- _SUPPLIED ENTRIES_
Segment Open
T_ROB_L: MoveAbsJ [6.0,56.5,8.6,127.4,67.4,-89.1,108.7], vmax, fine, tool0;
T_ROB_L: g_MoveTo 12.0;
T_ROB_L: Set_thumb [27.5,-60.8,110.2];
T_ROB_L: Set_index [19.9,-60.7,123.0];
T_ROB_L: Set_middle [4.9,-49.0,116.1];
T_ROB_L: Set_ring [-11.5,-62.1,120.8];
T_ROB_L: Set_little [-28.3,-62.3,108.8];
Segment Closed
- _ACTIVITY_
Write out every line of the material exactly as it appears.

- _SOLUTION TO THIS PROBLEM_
T_ROB_L: MoveAbsJ [6.0,56.5,8.6,127.4,67.4,-89.1,108.7], vmax, fine, tool0;
T_ROB_L: g_MoveTo 12.0;
T_ROB_L: Set_thumb [27.5,-60.8,110.2];
T_ROB_L: Set_index [19.9,-60.7,123.0];
T_ROB_L: Set_middle [4.9,-49.0,116.1];
T_ROB_L: Set_ring [-11.5,-62.1,120.8];
T_ROB_L: Set_little [-28.3,-62.3,108.8];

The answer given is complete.